Nearly 50,000 Americans are diagnosed with mouth or throat cancer every single year, so we should all learn the telltale signs and symptoms. The most common symptoms are lumps, sores, and persistent pain in the mouth, but there are lots of other indicators we should never ignore. Oral cancer is any cancer that involves the mouth, lips, gums, and tongue. It is often associated with throat cancer, since the disease can start in either spot and spread easily to the other. Since anyone can get mouth cancer, we all need to remember the signs so we can identify the onset of cancer symptoms. People who smoke or use tobacco products are at a higher risk, but this type of cancer can strike anyone, even if they have never chewed tobacco in their life.

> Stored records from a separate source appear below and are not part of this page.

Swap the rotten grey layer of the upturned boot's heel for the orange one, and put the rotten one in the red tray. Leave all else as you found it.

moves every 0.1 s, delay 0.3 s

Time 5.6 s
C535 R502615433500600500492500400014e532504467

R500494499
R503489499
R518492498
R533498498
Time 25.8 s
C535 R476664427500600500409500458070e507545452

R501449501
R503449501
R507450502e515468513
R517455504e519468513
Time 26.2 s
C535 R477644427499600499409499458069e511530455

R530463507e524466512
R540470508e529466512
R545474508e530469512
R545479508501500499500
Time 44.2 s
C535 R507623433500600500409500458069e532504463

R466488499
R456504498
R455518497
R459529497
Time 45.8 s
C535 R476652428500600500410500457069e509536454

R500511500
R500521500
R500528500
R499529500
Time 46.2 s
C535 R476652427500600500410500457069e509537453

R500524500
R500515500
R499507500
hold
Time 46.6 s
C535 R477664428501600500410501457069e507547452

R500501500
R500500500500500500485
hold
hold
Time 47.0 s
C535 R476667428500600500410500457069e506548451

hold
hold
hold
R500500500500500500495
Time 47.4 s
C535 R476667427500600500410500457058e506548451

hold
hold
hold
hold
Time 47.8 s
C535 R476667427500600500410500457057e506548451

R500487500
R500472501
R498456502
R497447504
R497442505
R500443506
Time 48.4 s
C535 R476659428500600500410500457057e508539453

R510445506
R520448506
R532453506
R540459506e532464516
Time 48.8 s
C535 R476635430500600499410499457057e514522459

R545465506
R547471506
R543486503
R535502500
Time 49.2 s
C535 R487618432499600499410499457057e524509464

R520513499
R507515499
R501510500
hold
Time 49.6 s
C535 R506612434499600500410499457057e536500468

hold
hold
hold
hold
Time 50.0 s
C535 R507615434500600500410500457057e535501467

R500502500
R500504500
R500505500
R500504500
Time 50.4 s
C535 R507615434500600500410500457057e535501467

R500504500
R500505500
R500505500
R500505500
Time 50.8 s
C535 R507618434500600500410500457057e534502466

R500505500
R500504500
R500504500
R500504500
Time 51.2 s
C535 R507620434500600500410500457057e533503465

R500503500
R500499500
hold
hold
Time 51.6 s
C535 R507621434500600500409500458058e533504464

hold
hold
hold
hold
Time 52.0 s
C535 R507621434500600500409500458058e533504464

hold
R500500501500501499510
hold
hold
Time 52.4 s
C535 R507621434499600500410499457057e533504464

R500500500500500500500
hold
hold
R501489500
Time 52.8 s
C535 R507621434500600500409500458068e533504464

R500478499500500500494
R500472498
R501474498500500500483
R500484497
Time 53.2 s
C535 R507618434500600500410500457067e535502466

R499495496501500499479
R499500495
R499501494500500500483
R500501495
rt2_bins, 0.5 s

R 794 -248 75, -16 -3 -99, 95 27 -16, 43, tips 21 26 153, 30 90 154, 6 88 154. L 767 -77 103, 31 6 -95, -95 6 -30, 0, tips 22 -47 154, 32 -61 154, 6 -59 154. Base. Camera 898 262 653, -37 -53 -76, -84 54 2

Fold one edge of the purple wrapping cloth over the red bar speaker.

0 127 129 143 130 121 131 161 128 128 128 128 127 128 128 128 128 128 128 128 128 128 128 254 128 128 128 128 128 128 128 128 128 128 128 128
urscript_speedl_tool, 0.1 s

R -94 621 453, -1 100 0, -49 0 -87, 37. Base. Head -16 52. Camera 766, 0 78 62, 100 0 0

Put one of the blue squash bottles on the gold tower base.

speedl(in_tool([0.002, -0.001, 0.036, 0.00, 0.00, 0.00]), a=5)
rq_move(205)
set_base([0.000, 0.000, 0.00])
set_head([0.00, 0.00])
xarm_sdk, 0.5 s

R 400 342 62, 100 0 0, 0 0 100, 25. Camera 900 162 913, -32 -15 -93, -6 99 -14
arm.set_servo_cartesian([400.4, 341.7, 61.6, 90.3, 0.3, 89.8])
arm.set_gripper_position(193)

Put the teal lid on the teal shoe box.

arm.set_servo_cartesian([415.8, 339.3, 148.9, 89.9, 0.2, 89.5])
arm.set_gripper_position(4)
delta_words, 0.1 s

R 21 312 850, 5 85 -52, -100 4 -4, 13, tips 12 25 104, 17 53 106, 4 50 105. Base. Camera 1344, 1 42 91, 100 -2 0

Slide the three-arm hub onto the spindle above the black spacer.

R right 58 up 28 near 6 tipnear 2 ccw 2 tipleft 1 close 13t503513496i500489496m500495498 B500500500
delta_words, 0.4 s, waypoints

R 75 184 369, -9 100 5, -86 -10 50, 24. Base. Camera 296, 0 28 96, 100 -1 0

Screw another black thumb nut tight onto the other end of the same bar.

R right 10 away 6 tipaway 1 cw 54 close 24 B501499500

Sign #1: Sores On/In Your Mouth
Sores in your mouth that might be cancerous are usually flat, painless patches in the inside flesh of the mouth. They may be white or red, according to Cancer Treatment Centers of America. Be careful not to confuse these scarier sores with extremely common ailments like canker ulcers and cold sores. Cold sores and canker sores are usually painful or tingly, and often develop a “head” of some kind in the center. Potentially cancerous sores may not hurt, but they might bleed without warning or explanation. Any sore that lasts more than three weeks warrants a doctor’s opinion.
Sign #2: Lumps And Thick Patches
Lumps and thick patches of skin inside the mouth might indicate that mouth cancer is developing. You might be able to feel these changes with your tongue. They might feel like bubbles and ridges, or a bit like calluses. Thickening is especially common in the inside of the cheek, according to Ken Beadling Dentistry.
Sign #3: Loose Teeth
Loose teeth are never a good sign in adulthood, and might help warn you of a cancer developing. If you feel like your teeth are jiggly, you need to get a medical opinion right away. There are lots of reasons your teeth might feel loose, but only a medical professional can determine if cancer is the cause.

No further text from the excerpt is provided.